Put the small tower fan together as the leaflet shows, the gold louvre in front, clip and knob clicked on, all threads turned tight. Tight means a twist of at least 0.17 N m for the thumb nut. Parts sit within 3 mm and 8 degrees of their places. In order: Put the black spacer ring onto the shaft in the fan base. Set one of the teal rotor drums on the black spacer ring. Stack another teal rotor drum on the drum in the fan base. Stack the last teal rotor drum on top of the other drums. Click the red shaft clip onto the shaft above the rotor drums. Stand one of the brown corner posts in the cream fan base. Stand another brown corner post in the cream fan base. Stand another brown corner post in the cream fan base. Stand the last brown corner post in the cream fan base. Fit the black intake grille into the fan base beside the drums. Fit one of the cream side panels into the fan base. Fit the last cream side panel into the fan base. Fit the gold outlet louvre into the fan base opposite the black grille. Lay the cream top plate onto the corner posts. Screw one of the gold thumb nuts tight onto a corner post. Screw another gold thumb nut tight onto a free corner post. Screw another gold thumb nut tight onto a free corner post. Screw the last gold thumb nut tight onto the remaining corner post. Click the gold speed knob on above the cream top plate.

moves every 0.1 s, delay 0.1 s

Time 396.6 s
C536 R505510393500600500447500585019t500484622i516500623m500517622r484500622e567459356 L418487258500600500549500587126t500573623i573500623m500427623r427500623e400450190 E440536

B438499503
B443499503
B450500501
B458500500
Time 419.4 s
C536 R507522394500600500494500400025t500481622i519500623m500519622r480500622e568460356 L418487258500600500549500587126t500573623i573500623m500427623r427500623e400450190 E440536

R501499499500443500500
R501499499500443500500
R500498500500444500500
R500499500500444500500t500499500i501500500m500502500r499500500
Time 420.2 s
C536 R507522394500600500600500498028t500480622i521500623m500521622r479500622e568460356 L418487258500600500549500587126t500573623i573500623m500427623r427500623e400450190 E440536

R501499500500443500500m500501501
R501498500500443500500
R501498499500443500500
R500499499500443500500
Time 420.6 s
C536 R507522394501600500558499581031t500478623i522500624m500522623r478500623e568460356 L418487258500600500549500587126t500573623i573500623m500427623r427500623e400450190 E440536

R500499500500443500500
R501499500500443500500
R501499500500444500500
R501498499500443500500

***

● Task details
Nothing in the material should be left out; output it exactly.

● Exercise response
Put the small tower fan together as the leaflet shows, the gold louvre in front, clip and knob clicked on, all threads turned tight. Tight means a twist of at least 0.17 N m for the thumb nut. Parts sit within 3 mm and 8 degrees of their places. In order: Put the black spacer ring onto the shaft in the fan base. Set one of the teal rotor drums on the black spacer ring. Stack another teal rotor drum on the drum in the fan base. Stack the last teal rotor drum on top of the other drums. Click the red shaft clip onto the shaft above the rotor drums. Stand one of the brown corner posts in the cream fan base. Stand another brown corner post in the cream fan base. Stand another brown corner post in the cream fan base. Stand the last brown corner post in the cream fan base. Fit the black intake grille into the fan base beside the drums. Fit one of the cream side panels into the fan base. Fit the last cream side panel into the fan base. Fit the gold outlet louvre into the fan base opposite the black grille. Lay the cream top plate onto the corner posts. Screw one of the gold thumb nuts tight onto a corner post. Screw another gold thumb nut tight onto a free corner post. Screw another gold thumb nut tight onto a free corner post. Screw the last gold thumb nut tight onto the remaining corner post. Click the gold speed knob on above the cream top plate.

moves every 0.1 s, delay 0.1 s

Time 396.6 s
C536 R505510393500600500447500585019t500484622i516500623m500517622r484500622e567459356 L418487258500600500549500587126t500573623i573500623m500427623r427500623e400450190 E440536

B438499503
B443499503
B450500501
B458500500
Time 419.4 s
C536 R507522394500600500494500400025t500481622i519500623m500519622r480500622e568460356 L418487258500600500549500587126t500573623i573500623m500427623r427500623e400450190 E440536

R501499499500443500500
R501499499500443500500
R500498500500444500500
R500499500500444500500t500499500i501500500m500502500r499500500
Time 420.2 s
C536 R507522394500600500600500498028t500480622i521500623m500521622r479500622e568460356 L418487258500600500549500587126t500573623i573500623m500427623r427500623e400450190 E440536

R501499500500443500500m500501501
R501498500500443500500
R501498499500443500500
R500499499500443500500
Time 420.6 s
C536 R507522394501600500558499581031t500478623i522500624m500522623r478500623e568460356 L418487258500600500549500587126t500573623i573500623m500427623r427500623e400450190 E440536

R500499500500443500500
R501499500500443500500
R501499500500444500500
R501498499500443500500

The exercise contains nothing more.